I always assumed that the way I used to write (writing until I had a new idea, then going back and editing and writing a little more, then repeat) was no good, mostly because I rarely had the discipline to stick with one story long enough to actually finish it. I have now accepted that that is likely part of my process. My first ‘draft’ is more ‘getting all the ideas on the page’ (whether I get to the end of the story or not), I let it rest, then sit down with everything I wrote and expand on the characters, the magic system, the world, etc. Then I write another draft, which is still not a completed rough draft, but at this point I should get through the entirety of the story. (So I have a legit ending.)

This is as far as I’ve gotten in the process thus far with The Storyteller. I know I am missing at least one subplot and many more details that need to be fleshed out. After this rest period, I will likely hammer out a few more details, and then turn the draft into an actual rough draft. As much as I want to compare myself to people who can just hammer out beautiful rough drafts ~cough~ #branderson ~cough~ I’m just going to have to keep working on what my own process is.

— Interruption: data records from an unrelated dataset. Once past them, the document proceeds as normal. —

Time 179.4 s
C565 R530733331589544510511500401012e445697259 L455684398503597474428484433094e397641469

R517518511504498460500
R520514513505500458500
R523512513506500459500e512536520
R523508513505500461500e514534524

2) I am not as much a beginner writer as I thought

I am finding that I actually do have processes and good habits as a writer that I just didn’t recognize. SUBLIST!

a) I can hammer out words. I mean like seriously.
b) I can write most anywhere with most anything. Laptop, desktop, notebook, back of an envelope, whatever.
c) My ideas develop as I write them. I can only do so much sitting and thinking. (Not that it doesn’t help)
d) I am hella stubborn. As many times as I have thought about abandoning my story, I really am more stubborn than I thought. It basically comes down to the fact that I know I’m never going to stop writing, so abandoning a specific project is just losing a way to improve.

3) Other writers suck too

I have had a lot of problems with comparing what I write to other amazing stories out there. (This includes novels, movies, tv shows, webcomics, etc.) And I am actually starting to take a step back and look at the fact that everyone has stuff that is trash along with the stuff that is good. Or they started out and weren’t all that great and developed over time. Even well-written stuff can drop the ball in a serious way.

So as I work my way through my two months of not working on the Storyteller, it does allow me to take a step back and look at things objectively. I made a deadline and I met it. I succeeded at some things, failed at others. I even have comments on my last two blog posts! I want to thank everyone who has followed me this far. I’m not done yet. Stick around.